Pour les démocrates, Alexandria Ocasio-Cortez en tête, Daniel Penny est purement et simplement un «meurtrier». De leur côté, les conservateurs visent haut, puisqu'ils font du jeune homme un «héros de la nation». On trouve même du «Superman du métro» dans la bouche du député Matt Gaetz, fanboy ingérable de Donald Trump. Ron DeSantis, gouverneur de Floride et probable candidat à la Maison-Blanche, applaudit publiquement son «courage».
Certes, le clivage politique est aussi net qu'attendu, mais ce n'est peut-être pas le plus préoccupant. Alors que les Etats-Unis viennent de connaître une concentration de faits-divers sanglants, mettant en scène des citoyens qui se font justice, les républicains ne s'accrochent plus seulement mordicus à leur sacrosainte liberté de se défendre et d'user de son arme.
Les mots de Ron DeSantis, pour ne citer qu'eux, franchissent un cap: le soutien, torse bombé, à un prévenu qui, coupable ou non en sortie de tribunal, restera responsable de la mort d'un homme. Une tendance qui se propage d'ailleurs chez les nouveaux porte-voix de la droite dure américaine, notamment en ligne, puisqu'une cagnotte a été dégoupillée afin que le jeune vétéran puisse assurer sa défense. Le pactole a atteint deux millions de dollars en quelques petits jours, selon les avocats du militaire.
Et la plupart des généreux donateurs ne se contentent pas de glisser quelques billets sous le manteau. La star de country Kid Rock a promis 5000 dollars, alors que le podcasteur et polémiste de droite Tim Pool offre quatre fois plus.
On s'affiche, fiers.
I just donated $20,000 to Daniel Penny's Defense fund
— Tim Pool (@Timcast) May 15, 2023
Penny is the Subway Good Samaritan and we are lucky to have brave souls like him who are willing to do the right thing
I will elaborate on my position in my morning segment at 10amhttps://t.co/bfty04IAjl
Ainsi, la défense ne serait plus simplement légitime, comme le prévoit la loi, mais idéologique, voire logique.
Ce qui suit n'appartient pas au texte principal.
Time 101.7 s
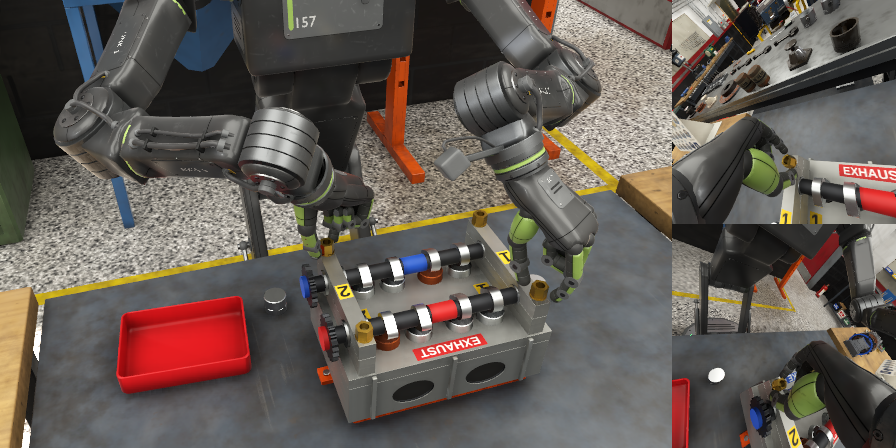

Et «gracier» devient peu à peu le verbe à la mode au sein du GOP, pour peu que l'on soit l'un des leurs, comprenez un vrai patriote, si possible ayant servi sous les drapeaux et qui aurait simplement voulu se défendre. Car Daniel Penny n'est pas le seul à bénéficier du pardon, va-t-en-guerre des ultra-conservateurs.
Citons par exemple un certain Daniel Perry, qui ne partage pas seulement une bonne partie de ses noms et prénoms avec le justicier du métro. Condamné il y a quelques jours à 25 ans de prison pour le meurtre d'un manifestant du mouvement Black Lives Matter, ce vétéran de l'Air Force est hissé en héros par des célébrités comme... Tucker Carlson.
Au point que le gouverneur du Texas, le très réactionnaire Greg Abbott, s'était engagé à gracier ce sergent, bien avant le verdict. Pour prouver sa bonne foi, Abbott a sommé le Texas Board of Pardons and Paroles, dont il nomme les membres (c'est pratique), d'accélérer les formalités.
Une tendance qui pourrait nourrir la campagne présidentielle de Donald Trump qui, on le rappelle, a promis de gracier «la plupart» des émeutiers du Capitole, en son propre nom et en cas d'élection en 2024. Lui-même empêtré dans les nombreux filets de la justice, il s'efforce de saboter minutieusement la crédibilité des tribunaux, considérant que «vous ne pouvez pas obtenir un procès équitable à Washington, vous ne pouvez pas». Tuer un célèbre SDF dans le métro de New York et tenter une insurrection, même combat? Le même message politique en tout cas: «Nous vous vengerons.»
Daniel Penny sera présenté à un juge de New York en juillet prochain. La victime, Jordan Neely, sera enterré le 18 mai prochain.